This is an easy step for a bit of additional peace of mind. A temporary travel will before a vacation can help people know your wishes if anything should happen to you.
A temporary will is not a replacement for a permanent Last Will and Testament drawn up with a qualified attorney at law. However it is usually considered legal and binding. When my wife and I travel on occasion without our kids we will always draft a temporary will in case of an auto or plane accident or something that would hospitalize or kill both of us. We don't tell our young kids about it, we don't want to worry them, but leave it with a parent, sibling, or close friend. Usually we leave it with whomever is watching our kids.
A temporary will should be dated. It should spell out who you would like to be in charge of your children if you both should die. It should tell where important papers are and where a primary bank account is and who (by full name)should have access to those funds and documents in an emergency. It can also address your wishes as far as medical care. You can authorize someone to make medical decisions on your behalf if both you and your spouse or companion are unable. Where we had relatives of a different faith we even spelled out the church we desired our young kids to attend until they were old enough to decide that themselves. They fully understood and agreed.
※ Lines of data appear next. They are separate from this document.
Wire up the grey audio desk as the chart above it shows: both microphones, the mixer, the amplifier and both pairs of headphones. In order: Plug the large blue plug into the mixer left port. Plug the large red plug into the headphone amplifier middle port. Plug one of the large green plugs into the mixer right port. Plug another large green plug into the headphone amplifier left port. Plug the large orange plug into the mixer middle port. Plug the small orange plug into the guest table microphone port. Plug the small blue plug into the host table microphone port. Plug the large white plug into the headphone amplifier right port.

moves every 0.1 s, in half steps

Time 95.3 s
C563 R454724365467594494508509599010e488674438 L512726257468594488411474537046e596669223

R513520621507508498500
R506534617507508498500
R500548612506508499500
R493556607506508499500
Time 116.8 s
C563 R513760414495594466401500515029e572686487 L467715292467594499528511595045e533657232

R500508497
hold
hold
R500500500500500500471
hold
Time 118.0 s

This type of will should be signed and dated by both of you, and ideally a witness or two as well. Once finished seal it in an envelope and leave it with instructions. It is of great use and will hold weight with a probate court if you don't have a permanent will. A recent temporary will can actually hold some weight over a formal legally drafted will, as it would be of a more recent date. Use this if you need something clarified before a trip. If you would like to notarize your signatures that is an additional safeguard that your wishes will be followed but not necessary to make it valid.